Canada’s digital economy “is booming,” he said, generating more than $100-billion in revenue a year. We own little of it. Mr. Williams points out that “87 per cent of our innovation is foreign owned” and that Canadian-controlled venture funding for research and development is a relative pittance.

“In 2025, U.S. startups raised US$91.5-billion in venture funding” while Canada has generated $920-million, yet, as Mr. Williams highlights, “80 per cent of that was U.S.-controlled.”

We nurture talent that generates productivity-enhancing intellectual property and largely ignore it, leaving U.S. entrepreneurs and others to profit from our indifference while our wages and living standards whither.

Canadians should know how this plays out in practice. Consider the example of Ucore Rare Metals Inc., reported on last week in The Wall Street Journal. The Canadian company based in Bedford, N.S., received US$18-million from the Pentagon to “build its first commercial plant in Louisiana, which will turn raw rare earths into oxides used by many industries.”

Ucore’s CEO, Pat Ryan, was quoted saying, “We’re looking at this as a Manhattan Project. You have got to move quickly to get this job done.” The Louisiana plant is expected to be operational next year. Ucore’s shares are up 700 per cent.

Such efforts by the U.S. government involve partnerships with private enterprise such as America’s largest bank, JPMorgan, which launched a US$1.5-trillion strategic-industries investment fund. It will “make direct equity and venture-capital investments of up to $US10-billion to help select companies primarily in the United States enhance their growth, spur innovation and accelerate strategic manufacturing.”
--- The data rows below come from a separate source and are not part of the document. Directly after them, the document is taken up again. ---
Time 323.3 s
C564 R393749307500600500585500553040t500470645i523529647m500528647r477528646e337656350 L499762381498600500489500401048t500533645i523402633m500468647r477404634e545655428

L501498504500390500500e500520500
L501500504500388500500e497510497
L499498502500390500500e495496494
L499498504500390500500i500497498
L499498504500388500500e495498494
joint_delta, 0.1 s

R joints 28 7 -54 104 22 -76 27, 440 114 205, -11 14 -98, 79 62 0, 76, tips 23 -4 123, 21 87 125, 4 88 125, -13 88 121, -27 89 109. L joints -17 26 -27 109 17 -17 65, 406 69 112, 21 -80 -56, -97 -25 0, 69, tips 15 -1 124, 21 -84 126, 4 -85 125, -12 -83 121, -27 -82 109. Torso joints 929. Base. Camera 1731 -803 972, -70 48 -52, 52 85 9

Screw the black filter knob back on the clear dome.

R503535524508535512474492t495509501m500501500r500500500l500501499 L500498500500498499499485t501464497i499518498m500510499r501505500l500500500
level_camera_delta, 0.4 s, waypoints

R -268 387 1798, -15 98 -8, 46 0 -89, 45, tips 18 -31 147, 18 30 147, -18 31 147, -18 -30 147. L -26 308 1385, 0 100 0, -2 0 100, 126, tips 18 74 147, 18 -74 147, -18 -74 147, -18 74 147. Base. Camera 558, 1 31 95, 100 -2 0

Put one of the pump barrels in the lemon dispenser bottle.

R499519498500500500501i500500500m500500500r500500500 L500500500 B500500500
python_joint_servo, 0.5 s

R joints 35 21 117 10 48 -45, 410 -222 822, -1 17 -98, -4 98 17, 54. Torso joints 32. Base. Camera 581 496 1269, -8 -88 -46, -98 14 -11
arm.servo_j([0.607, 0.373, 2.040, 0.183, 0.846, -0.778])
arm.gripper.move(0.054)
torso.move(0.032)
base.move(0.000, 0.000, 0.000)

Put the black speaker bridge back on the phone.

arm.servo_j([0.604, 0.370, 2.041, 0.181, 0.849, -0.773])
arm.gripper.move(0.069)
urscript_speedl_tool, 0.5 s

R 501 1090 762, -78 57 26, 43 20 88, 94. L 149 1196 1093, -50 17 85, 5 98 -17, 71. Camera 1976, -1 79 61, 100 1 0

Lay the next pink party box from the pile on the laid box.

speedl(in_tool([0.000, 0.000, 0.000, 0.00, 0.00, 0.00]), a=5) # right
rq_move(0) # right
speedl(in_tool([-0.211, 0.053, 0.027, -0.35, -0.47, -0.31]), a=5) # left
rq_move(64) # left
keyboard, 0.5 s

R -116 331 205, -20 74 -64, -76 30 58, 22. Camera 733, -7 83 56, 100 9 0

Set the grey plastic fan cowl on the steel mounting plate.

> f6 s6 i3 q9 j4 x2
The fund may play a role in another much larger U.S. government effort that leverages Canadian expertise and critical minerals – the US$80-billion deal penned last week with Canadian companies Brookfield Asset Management Ltd. and Cameco Corp to build eight large nuclear reactors through Westinghouse Electric Co.

This is what Canada is competing against.

While Canadian companies are securing tangible commitments from the U.S. government and investors, Ottawa is signing international agreements to open new markets for Canadian critical minerals that will materialize in some distant future. This is laudable, yet overdue.

Natural Resources Minister Tim Hodgson said last week that Canada would lead a new G7 critical-minerals pact that would guarantee markets and deliver stable returns using price floors as well as stockpiling to combat China weaponizing its dominance in such minerals.

In Ontario, Premier Doug Ford just signed an important partnership deal with the Webequie First Nation. The Webequie are completing the environmental assessment for the supply road to the province’s critical-mineral-rich Ring of Fire. The assessment is due this January. Mr. Ford wants the road construction to begin in the coming spring.

That is unlikely. Regardless of the environmental assessment by the Webequie, Ottawa will conduct its own review using Canada’s Impact Assessment Act, delaying road construction, critical-mineral mining, and the 70,000 jobs that Mr. Ford says the project will generate atop the $22-billion it would add to the country’s economy. It’s time for Mr. Carney to give his “build, baby, build” election slogan meaning.

Today, Canada is too much like The Bay in a Costco world. Tomorrow’s budget should change that for everyone’s sake.